バウンスKoGals

Year: 1997
Director: Masato Harada
Released by Shochiku Films

This movie is docudrama at its finest. What Traffic does for the Drug War in the United States, Bounce Kogals does for the enjo kosai (schoolgirl prostitution) phenomenon in Japan. It's gritty, glitzy, and so real that it makes your head spin... the story is based on real stories from the streets of urban Japan.

Lisa Togo (Yukiko Okamoto) is an out-of-towner who stops in Tokyo on her way to New York City for a "new life." She decides to sell a few pairs of used panties at a fetish shop there, and then goes to a shooting for a softcore schoolgirl erotica movie, both in the interest of making a quick yen for her trip. In the midst of the shoot, however, yakuza bust in and steal her money.

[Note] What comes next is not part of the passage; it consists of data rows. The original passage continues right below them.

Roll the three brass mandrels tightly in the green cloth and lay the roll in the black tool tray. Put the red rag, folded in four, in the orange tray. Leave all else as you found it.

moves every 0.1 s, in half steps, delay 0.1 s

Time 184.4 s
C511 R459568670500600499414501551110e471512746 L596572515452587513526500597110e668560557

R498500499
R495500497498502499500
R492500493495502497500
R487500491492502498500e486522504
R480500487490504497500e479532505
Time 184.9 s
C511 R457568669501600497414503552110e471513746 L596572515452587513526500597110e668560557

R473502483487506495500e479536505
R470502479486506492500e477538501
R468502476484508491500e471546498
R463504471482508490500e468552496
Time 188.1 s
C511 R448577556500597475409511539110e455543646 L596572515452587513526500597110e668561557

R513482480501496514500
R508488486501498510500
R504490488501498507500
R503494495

Enter Raku (Yasue Sato), who looks like she's perpetually drugged out, but claims to have a "phobia of straight lines" that causes her to walk in circles wherever she goes. Her friend Jonko (Hitomi Sato) leads an enjo kosai ring, but doesn't actually sleep with her salaryman clients: she prefers to offer companionship, and then taser and rob them if they start looking for nookie. Jonko's exploits are what have gotten the attention of the local yakuza kingpin, Oshima (Koji Yakusho), who wants to see the kogals taken out of the prostitution business.

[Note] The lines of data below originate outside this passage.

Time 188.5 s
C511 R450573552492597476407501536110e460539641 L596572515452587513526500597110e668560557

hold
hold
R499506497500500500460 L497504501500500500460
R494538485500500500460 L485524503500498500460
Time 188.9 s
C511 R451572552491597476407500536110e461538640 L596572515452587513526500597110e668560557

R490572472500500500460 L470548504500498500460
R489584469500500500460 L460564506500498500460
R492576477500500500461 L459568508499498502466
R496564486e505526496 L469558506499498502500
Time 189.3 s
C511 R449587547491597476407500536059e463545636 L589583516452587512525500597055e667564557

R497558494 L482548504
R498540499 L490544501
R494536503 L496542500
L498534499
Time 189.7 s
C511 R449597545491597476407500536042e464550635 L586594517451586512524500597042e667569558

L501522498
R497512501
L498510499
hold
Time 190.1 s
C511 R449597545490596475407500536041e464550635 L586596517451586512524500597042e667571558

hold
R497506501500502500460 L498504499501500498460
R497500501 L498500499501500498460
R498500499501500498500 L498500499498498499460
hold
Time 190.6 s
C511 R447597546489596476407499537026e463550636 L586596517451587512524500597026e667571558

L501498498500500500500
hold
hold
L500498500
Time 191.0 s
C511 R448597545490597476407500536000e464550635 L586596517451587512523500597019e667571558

So Raku and Jonko help Lisa turn a few mild tricks to get enough money for her trip to America. Along the way (which takes all of a night in Shibuya), they come across an 80-year-old war criminal, a pair of kanryo who try to pay them to clean toilets with their bare hands, and a variety of similarly wackjobby characters. Of course, the yakuza are still looking for them.

This film was screened at the Rotterdam Film Festival in 1998, and if you're into festival dramas, you'll definitely enjoy it. The schoolgirl trio, the evil/crazy old men, the yaks, and the persistent money shots give off an incredible picture of what Japan became after its economy went into the toilet. Jonko's line to the yakuza leader is immortal: "Men are becoming more like children these days, so we become the grown-ups."

(The best scene of the movie is when Jonko and Oshima fire up the karaoke machine and sing "The International" together in Japanese, which is definitely the last song you'd expect either of them to know.)